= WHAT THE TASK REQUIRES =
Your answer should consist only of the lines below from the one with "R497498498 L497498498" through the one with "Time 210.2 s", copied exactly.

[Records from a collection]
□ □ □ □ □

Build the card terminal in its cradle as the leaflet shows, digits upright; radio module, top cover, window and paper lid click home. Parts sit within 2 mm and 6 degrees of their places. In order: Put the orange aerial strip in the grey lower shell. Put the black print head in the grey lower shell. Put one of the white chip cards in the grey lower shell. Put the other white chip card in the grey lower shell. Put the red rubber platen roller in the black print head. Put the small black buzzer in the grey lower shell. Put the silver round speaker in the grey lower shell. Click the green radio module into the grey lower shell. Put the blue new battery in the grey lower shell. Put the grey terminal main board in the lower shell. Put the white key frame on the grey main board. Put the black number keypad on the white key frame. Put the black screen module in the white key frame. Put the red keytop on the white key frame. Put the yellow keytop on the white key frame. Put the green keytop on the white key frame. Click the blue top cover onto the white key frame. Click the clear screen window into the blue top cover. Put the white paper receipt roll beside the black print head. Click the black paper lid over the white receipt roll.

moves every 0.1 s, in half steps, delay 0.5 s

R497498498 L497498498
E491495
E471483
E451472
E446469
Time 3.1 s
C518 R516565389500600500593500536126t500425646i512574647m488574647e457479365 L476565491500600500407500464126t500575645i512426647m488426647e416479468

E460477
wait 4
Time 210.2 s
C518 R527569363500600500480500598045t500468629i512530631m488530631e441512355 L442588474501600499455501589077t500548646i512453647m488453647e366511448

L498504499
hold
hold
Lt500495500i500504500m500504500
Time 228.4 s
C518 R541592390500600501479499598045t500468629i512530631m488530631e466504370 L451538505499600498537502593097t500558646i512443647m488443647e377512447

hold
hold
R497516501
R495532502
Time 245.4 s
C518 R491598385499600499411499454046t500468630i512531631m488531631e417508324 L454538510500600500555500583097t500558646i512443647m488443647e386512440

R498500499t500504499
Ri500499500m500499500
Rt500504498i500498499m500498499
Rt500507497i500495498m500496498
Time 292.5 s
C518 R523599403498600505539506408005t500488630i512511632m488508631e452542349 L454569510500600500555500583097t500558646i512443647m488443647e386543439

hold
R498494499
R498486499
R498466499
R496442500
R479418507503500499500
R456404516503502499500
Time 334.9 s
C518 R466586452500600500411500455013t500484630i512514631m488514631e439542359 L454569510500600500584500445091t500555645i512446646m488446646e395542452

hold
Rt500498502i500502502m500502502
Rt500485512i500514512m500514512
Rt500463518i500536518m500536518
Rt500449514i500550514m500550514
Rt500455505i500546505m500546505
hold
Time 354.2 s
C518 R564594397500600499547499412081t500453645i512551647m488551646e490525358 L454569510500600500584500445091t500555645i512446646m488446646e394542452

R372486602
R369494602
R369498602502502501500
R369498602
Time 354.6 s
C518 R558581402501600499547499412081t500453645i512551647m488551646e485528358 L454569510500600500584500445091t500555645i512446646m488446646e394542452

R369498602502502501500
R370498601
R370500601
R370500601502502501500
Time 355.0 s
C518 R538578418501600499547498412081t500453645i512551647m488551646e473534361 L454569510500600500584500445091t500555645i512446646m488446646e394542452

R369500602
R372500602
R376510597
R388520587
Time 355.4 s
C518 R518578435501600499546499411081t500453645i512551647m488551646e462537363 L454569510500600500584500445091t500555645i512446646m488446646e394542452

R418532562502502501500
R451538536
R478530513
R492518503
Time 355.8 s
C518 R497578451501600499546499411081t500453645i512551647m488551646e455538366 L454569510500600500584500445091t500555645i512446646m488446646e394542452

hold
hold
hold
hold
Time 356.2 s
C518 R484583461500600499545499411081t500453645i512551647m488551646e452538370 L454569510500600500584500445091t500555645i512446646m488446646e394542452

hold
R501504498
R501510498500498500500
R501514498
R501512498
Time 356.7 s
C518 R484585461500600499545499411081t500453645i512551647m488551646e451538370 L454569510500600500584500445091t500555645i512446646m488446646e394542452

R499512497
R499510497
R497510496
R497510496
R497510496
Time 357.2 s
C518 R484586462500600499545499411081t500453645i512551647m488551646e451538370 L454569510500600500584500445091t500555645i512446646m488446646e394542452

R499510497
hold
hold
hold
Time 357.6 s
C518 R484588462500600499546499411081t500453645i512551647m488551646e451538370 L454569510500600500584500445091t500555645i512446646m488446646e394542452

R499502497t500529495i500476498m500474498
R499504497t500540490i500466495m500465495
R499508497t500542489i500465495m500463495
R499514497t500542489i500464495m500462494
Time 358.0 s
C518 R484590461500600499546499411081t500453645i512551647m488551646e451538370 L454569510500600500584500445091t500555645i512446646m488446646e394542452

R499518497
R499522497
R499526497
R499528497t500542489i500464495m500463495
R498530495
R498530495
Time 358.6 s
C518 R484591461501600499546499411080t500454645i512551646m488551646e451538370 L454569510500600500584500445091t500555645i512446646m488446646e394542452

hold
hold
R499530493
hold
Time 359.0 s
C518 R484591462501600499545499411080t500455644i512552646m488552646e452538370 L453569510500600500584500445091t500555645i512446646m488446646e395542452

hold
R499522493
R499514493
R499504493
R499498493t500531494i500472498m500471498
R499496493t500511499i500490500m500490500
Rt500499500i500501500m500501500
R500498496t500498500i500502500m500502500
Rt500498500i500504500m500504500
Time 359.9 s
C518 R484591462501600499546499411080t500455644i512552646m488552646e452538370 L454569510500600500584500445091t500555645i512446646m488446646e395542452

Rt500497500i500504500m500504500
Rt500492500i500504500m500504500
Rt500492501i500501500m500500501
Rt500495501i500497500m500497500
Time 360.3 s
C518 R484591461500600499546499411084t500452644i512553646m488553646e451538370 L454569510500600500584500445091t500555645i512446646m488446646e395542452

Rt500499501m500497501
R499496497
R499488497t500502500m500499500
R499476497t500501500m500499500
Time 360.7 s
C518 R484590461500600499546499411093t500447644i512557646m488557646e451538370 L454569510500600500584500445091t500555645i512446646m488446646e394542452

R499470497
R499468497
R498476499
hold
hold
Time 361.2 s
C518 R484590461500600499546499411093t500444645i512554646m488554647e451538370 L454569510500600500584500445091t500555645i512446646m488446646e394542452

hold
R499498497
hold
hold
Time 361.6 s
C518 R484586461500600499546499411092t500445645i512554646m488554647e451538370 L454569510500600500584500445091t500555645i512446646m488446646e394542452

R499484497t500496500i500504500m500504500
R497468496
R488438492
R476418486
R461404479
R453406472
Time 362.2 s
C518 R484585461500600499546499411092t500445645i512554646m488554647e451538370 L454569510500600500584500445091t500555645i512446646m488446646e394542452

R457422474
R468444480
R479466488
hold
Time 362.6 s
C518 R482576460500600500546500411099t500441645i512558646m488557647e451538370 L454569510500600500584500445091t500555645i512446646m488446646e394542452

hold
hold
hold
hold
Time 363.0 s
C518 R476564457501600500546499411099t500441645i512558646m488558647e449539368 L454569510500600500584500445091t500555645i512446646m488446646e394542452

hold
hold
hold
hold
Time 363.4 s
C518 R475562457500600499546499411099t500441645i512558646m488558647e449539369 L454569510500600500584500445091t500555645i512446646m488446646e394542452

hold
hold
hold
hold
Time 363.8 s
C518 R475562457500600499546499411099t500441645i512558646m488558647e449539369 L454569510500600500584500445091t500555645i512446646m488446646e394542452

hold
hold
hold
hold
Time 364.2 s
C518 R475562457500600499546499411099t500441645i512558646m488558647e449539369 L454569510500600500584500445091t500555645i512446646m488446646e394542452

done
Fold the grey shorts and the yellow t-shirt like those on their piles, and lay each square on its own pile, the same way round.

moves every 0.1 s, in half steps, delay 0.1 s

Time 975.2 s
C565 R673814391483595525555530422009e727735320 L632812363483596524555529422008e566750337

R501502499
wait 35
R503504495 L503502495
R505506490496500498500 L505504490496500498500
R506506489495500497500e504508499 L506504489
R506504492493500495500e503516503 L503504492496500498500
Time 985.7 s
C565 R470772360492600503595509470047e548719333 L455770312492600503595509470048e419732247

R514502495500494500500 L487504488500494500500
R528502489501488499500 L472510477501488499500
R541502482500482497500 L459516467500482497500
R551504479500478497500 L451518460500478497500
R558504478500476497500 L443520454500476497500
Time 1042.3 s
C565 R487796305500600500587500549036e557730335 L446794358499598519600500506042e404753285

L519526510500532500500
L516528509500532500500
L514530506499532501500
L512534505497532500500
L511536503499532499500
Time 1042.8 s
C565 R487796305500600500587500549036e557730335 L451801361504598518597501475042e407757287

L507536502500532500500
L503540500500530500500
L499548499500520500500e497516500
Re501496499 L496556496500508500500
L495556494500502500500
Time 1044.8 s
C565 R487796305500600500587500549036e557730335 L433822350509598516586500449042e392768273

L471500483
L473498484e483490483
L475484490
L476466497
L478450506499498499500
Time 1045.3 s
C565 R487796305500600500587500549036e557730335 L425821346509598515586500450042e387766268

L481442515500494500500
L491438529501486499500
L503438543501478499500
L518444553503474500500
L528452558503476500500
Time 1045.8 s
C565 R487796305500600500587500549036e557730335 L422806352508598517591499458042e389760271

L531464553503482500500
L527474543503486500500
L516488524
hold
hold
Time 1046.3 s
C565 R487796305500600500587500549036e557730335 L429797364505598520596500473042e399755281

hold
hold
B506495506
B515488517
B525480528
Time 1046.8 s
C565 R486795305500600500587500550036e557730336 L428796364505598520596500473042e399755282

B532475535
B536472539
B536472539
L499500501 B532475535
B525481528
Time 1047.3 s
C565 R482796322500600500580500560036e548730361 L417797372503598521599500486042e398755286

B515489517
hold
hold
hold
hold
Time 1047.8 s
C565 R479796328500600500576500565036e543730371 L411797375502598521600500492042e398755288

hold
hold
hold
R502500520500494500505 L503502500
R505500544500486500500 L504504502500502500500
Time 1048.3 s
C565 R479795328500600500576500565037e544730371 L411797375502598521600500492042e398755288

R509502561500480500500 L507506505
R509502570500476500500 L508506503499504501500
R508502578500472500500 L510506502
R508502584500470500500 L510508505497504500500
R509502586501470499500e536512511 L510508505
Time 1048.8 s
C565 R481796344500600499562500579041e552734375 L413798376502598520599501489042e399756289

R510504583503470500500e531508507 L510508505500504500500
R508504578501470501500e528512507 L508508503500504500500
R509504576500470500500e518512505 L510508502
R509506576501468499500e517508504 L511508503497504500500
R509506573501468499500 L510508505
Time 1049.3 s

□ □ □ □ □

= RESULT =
R497498498 L497498498
E491495
E471483
E451472
E446469
Time 3.1 s
C518 R516565389500600500593500536126t500425646i512574647m488574647e457479365 L476565491500600500407500464126t500575645i512426647m488426647e416479468

E460477
wait 4
Time 210.2 s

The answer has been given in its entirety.